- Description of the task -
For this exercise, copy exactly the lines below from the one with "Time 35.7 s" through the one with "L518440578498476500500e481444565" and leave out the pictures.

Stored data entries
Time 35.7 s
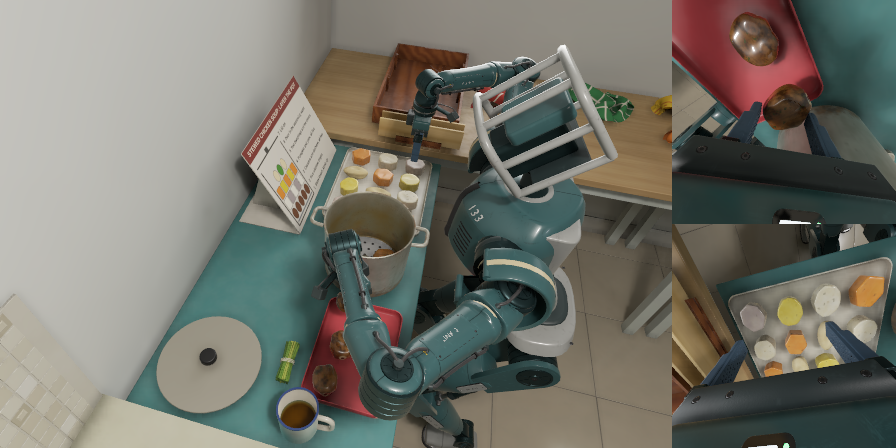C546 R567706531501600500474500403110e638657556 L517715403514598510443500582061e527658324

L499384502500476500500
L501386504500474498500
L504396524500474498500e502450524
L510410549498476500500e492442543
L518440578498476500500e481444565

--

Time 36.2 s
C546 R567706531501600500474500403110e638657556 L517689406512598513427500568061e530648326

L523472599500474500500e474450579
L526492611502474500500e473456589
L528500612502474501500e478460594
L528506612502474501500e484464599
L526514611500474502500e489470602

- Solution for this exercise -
Time 35.7 s
C546 R567706531501600500474500403110e638657556 L517715403514598510443500582061e527658324

L499384502500476500500
L501386504500474498500
L504396524500474498500e502450524
L510410549498476500500e492442543
L518440578498476500500e481444565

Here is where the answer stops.